- Theatrical release poster
- بُلّھا
- Directed by: Shoaib Khan
- Written by: Nasir Adeeb
- Produced by: Shakeel Khan
- Starring: Shaan Shahid Sara Loren Saleem Sheikh Naeema Butt Adnan Butt Ali Josh Maham Mirza
- Production company: Shake Films
- Distributed by: HKC Entertainment
- Release date: 21 March 2026 (Pakistan);
- Country: Pakistan
- Language: Punjabi
- Box office: Rs. 17.84 crore (US$640,000)

= Bullah =

2026 Pakistani Punjabi-language action film

Bullah is a 2026 Pakistani Punjabi-language action film directed by Shoaib Khan and written by Nasir Adeeb. Produced by Shake Films and distributed by HKC Entertainment, the film stars Shaan Shahid in the title role, alongside Sara Loren, Saleem Sheikh, Naeema Butt, Adnan Butt, Ali Josh and Maham Mirza.

The film was released in Pakistan during Eid al-Fitr 2026. It received mixed reviews from critics, with praise for some performances, songs and technical elements, while criticism was directed at its screenplay, characterisation and reliance on older Lollywood action conventions.

== Plot ==
Bullah follows its title character, a man who confronts organised crime and injustice across Punjab. Guided by the philosophical teachings associated with his father, Bullah rescues people targeted by violent gangs and becomes involved in a conflict with criminal networks led by Faqeera, Bakshi and Shahu.

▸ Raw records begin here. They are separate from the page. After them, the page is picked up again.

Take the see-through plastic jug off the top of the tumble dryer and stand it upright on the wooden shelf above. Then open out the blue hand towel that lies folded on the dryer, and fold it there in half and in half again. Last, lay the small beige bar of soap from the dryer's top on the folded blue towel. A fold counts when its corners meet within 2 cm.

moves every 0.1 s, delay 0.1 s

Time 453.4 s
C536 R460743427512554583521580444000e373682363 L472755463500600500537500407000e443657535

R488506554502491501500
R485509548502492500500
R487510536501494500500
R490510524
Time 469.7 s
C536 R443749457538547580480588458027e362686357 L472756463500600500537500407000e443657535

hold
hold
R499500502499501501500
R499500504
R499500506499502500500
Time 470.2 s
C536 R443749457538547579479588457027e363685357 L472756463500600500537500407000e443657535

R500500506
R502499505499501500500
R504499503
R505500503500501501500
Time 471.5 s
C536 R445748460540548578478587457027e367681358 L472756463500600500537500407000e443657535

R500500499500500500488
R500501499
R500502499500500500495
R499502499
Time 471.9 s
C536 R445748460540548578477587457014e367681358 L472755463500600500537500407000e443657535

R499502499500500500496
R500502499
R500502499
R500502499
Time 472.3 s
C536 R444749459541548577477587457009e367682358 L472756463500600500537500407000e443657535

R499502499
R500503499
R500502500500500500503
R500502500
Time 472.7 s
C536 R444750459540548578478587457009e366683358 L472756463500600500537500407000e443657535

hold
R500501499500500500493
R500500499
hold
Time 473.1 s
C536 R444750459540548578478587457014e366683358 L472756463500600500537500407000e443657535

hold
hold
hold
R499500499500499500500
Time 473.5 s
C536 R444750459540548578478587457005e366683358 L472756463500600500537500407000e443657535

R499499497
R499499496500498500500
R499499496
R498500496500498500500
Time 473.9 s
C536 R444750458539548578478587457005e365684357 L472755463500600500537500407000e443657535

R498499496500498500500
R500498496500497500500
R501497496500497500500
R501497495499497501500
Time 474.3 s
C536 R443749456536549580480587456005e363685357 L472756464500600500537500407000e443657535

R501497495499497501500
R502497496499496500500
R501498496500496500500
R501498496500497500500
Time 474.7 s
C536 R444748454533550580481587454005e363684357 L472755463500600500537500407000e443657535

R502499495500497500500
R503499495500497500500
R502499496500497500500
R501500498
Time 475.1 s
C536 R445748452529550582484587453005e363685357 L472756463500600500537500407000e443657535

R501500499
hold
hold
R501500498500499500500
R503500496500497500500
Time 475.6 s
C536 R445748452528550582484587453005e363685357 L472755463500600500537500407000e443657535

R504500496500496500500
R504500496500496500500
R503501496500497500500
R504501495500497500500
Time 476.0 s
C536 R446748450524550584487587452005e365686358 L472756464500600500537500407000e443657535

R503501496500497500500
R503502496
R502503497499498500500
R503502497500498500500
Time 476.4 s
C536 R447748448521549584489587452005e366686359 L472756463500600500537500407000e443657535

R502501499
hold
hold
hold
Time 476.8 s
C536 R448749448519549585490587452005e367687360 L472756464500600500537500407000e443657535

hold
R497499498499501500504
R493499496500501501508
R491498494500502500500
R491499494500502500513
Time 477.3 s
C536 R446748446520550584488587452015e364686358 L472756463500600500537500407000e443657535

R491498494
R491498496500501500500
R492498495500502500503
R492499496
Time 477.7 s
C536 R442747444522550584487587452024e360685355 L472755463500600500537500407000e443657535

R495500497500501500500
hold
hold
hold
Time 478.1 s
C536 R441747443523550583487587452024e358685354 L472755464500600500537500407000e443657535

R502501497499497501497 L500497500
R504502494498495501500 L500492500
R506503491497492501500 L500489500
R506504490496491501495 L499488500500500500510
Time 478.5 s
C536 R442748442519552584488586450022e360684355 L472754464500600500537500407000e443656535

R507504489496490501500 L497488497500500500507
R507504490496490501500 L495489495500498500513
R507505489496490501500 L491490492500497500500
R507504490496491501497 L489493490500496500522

Sophia, an undercover operative and Bullah's romantic interest, joins him as he takes on Bakshi and Shahu while protecting displaced and vulnerable people. The film presents Bullah as a modern action hero whose struggle is framed around resistance, faith, dignity and social justice.

== Cast ==
- Shaan Shahid as Bullah
- Sara Loren as Sophia
- Saleem Sheikh as Bakshi
- Naeema Butt as Faqeera
- Adnan Butt as Shahu
- Ali Josh
- Maham Mirza
- Asif Khan

== Production ==
Bullah was directed by Shoaib Khan and written by Nasir Adeeb. Pre-release coverage described the film as a contemporary Punjabi action story rooted in Punjab's culture and spiritual traditions. The film was promoted as being inspired by themes associated with the Sufi poet Bulleh Shah, including resistance to injustice and oppression.

The project marked Shaan Shahid's return to Punjabi cinema after a long interval. It also reunited Shahid and Saleem Sheikh on screen nearly three decades after their previous appearance together.

== Release ==
Bullah was released in Pakistani cinemas during Eid al-Fitr 2026, alongside other local releases including Aag Lagay Basti Mein and Delhi Gate.

== Reception ==
=== Box office ===
The film grossed Rs. 17.84 crore worldwide, including collections from Pakistan, the GCC, North America, Canada and the United Kingdom. The report also stated that the film had helped revive business for single-screen cinemas in Punjab.

=== Critical response ===
Writing for Youlin Magazine, Muhammad Suhayb described Bullah as ambitious but inconsistent. He wrote that the film attempted to combine stylised action with philosophical themes inspired by Bulleh Shah, but criticised its overcrowded narrative, weak characterisation and underdeveloped subplots. Suhayb praised the action choreography by Azam Bhatti and said the songs contributed to the film's appeal. Writing for Social Diary, Maham Shahid highlighted the film's shift from high initial potential to structural failure, noting that despite an intriguing premise inspired by Sufi cultural motifs, the movie ultimately stumbled due to weak screenwriting and inconsistent pacing. The critic observed that while the lead performances showed occasional promise, flawed direction and underdeveloped character arcs prevented the narrative from achieving emotional resonance or commercial cohesion.